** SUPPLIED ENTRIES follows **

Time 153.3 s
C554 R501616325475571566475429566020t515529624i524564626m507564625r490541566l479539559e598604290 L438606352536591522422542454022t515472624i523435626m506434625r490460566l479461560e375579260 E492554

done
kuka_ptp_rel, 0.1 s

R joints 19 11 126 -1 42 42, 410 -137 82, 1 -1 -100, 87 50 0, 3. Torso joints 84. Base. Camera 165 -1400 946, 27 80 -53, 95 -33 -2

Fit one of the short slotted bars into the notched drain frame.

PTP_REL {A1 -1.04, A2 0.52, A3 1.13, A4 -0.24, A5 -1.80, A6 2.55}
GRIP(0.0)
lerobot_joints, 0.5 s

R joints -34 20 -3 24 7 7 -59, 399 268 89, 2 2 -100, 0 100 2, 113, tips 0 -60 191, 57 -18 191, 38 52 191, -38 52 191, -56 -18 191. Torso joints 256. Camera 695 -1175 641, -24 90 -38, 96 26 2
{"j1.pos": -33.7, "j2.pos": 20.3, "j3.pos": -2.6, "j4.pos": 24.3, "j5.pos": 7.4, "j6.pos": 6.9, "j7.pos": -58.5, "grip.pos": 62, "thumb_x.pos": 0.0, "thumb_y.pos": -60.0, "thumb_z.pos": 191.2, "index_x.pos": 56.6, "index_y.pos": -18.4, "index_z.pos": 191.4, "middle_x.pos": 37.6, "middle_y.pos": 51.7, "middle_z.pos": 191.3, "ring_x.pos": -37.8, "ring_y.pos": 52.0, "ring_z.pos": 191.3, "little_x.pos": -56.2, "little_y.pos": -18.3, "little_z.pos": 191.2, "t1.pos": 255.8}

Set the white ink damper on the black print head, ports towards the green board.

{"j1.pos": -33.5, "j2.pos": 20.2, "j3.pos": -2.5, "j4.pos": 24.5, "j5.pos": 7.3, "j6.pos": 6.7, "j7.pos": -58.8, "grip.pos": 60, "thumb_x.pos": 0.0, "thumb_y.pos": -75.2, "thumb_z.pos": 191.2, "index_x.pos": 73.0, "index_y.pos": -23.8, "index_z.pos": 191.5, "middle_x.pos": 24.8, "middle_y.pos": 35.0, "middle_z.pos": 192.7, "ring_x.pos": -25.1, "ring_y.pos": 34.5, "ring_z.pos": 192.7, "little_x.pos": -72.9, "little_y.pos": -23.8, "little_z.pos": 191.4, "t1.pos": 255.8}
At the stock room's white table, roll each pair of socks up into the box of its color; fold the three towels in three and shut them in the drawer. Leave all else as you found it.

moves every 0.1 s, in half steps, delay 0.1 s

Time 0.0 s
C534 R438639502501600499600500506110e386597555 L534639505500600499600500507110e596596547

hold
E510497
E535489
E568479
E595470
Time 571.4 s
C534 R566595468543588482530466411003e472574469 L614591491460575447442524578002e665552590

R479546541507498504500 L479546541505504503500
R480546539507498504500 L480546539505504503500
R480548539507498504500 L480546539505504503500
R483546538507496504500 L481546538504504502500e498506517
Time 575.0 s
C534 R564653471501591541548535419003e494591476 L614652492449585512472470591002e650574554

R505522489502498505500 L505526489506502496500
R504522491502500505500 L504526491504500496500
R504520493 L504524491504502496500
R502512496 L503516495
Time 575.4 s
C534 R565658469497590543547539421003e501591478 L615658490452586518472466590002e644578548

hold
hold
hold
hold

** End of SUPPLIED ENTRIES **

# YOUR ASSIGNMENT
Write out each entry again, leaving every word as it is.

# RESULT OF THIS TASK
Time 153.3 s
C554 R501616325475571566475429566020t515529624i524564626m507564625r490541566l479539559e598604290 L438606352536591522422542454022t515472624i523435626m506434625r490460566l479461560e375579260 E492554

done
kuka_ptp_rel, 0.1 s

R joints 19 11 126 -1 42 42, 410 -137 82, 1 -1 -100, 87 50 0, 3. Torso joints 84. Base. Camera 165 -1400 946, 27 80 -53, 95 -33 -2

Fit one of the short slotted bars into the notched drain frame.

PTP_REL {A1 -1.04, A2 0.52, A3 1.13, A4 -0.24, A5 -1.80, A6 2.55}
GRIP(0.0)
lerobot_joints, 0.5 s

R joints -34 20 -3 24 7 7 -59, 399 268 89, 2 2 -100, 0 100 2, 113, tips 0 -60 191, 57 -18 191, 38 52 191, -38 52 191, -56 -18 191. Torso joints 256. Camera 695 -1175 641, -24 90 -38, 96 26 2
{"j1.pos": -33.7, "j2.pos": 20.3, "j3.pos": -2.6, "j4.pos": 24.3, "j5.pos": 7.4, "j6.pos": 6.9, "j7.pos": -58.5, "grip.pos": 62, "thumb_x.pos": 0.0, "thumb_y.pos": -60.0, "thumb_z.pos": 191.2, "index_x.pos": 56.6, "index_y.pos": -18.4, "index_z.pos": 191.4, "middle_x.pos": 37.6, "middle_y.pos": 51.7, "middle_z.pos": 191.3, "ring_x.pos": -37.8, "ring_y.pos": 52.0, "ring_z.pos": 191.3, "little_x.pos": -56.2, "little_y.pos": -18.3, "little_z.pos": 191.2, "t1.pos": 255.8}

Set the white ink damper on the black print head, ports towards the green board.

{"j1.pos": -33.5, "j2.pos": 20.2, "j3.pos": -2.5, "j4.pos": 24.5, "j5.pos": 7.3, "j6.pos": 6.7, "j7.pos": -58.8, "grip.pos": 60, "thumb_x.pos": 0.0, "thumb_y.pos": -75.2, "thumb_z.pos": 191.2, "index_x.pos": 73.0, "index_y.pos": -23.8, "index_z.pos": 191.5, "middle_x.pos": 24.8, "middle_y.pos": 35.0, "middle_z.pos": 192.7, "ring_x.pos": -25.1, "ring_y.pos": 34.5, "ring_z.pos": 192.7, "little_x.pos": -72.9, "little_y.pos": -23.8, "little_z.pos": 191.4, "t1.pos": 255.8}
At the stock room's white table, roll each pair of socks up into the box of its color; fold the three towels in three and shut them in the drawer. Leave all else as you found it.

moves every 0.1 s, in half steps, delay 0.1 s

Time 0.0 s
C534 R438639502501600499600500506110e386597555 L534639505500600499600500507110e596596547

hold
E510497
E535489
E568479
E595470
Time 571.4 s
C534 R566595468543588482530466411003e472574469 L614591491460575447442524578002e665552590

R479546541507498504500 L479546541505504503500
R480546539507498504500 L480546539505504503500
R480548539507498504500 L480546539505504503500
R483546538507496504500 L481546538504504502500e498506517
Time 575.0 s
C534 R564653471501591541548535419003e494591476 L614652492449585512472470591002e650574554

R505522489502498505500 L505526489506502496500
R504522491502500505500 L504526491504500496500
R504520493 L504524491504502496500
R502512496 L503516495
Time 575.4 s
C534 R565658469497590543547539421003e501591478 L615658490452586518472466590002e644578548

hold
hold
hold
hold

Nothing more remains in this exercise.